Clinamen incontra Federica Donno, fashion stylist e consulente d’immagine molto attiva sui social e sul suo sito, con all’attivo un passato da modella. Tra le sue collaborazioni vi sono quelle alla Milano Fashion Week e in numerosi set cinematografici, oltre alla specializzazione in discipline come la neuro architettura e la neuro fashion. Come modella ha preso parte ad alcuni programmi televisivi e a diversi concorsi su scala nazionale, restando nel campo della moda grazie le successive specializzazioni.

Come ti sei avvicinata al mondo della moda e come è nata questa sconfinata passione?

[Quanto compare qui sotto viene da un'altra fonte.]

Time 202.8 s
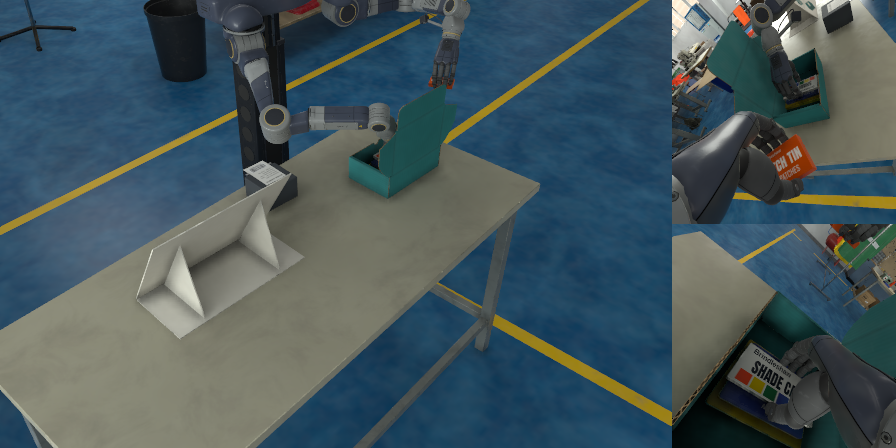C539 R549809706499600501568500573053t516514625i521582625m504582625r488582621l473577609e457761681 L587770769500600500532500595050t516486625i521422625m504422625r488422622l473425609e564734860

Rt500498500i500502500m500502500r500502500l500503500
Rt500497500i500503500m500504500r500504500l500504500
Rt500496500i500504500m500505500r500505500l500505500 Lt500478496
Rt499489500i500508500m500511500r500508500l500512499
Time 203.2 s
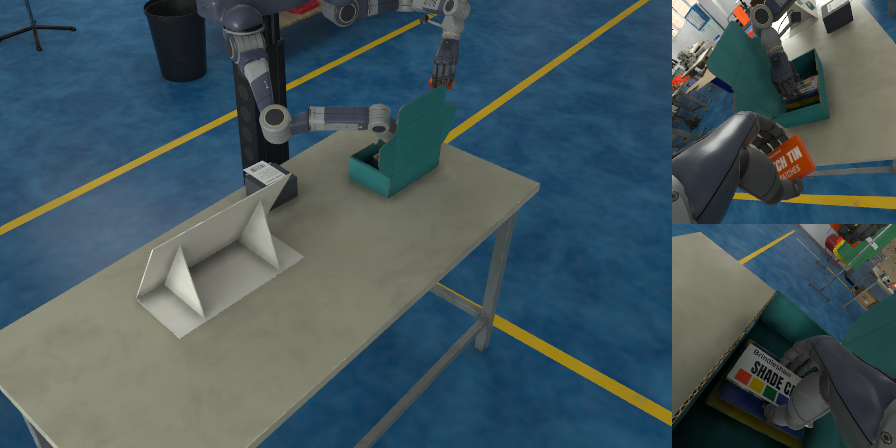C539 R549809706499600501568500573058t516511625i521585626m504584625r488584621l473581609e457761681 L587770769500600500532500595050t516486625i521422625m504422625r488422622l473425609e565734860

Credo sia nata per destino. Ho iniziato a muovere i primi passi nel mondo della moda un po’ per gioco a quattordici anni. Ho sfilato come modella prima in Puglia, successivamente a Milano, dove mi sono trasferita per un anno e dove ho potuto sfilare e partecipare a diversi programmi televisivi. Rientrata da Milano, avendo fatto il liceo classico volevo iscrivermi all’università ma per casualità non mi accettavano la richiesta d’iscrizione. Mi sarei iscritta a filosofia o psicologia. Lì ho deciso, per non fermarmi un altro anno, di riprendere il mondo della moda iscrivendomi ad un’accademia di moda a Lecce. Dopo essere stata responsabile della Milano Fashion Week, ho compreso che quella era la mia strada, e da allora non l’ho più lasciata.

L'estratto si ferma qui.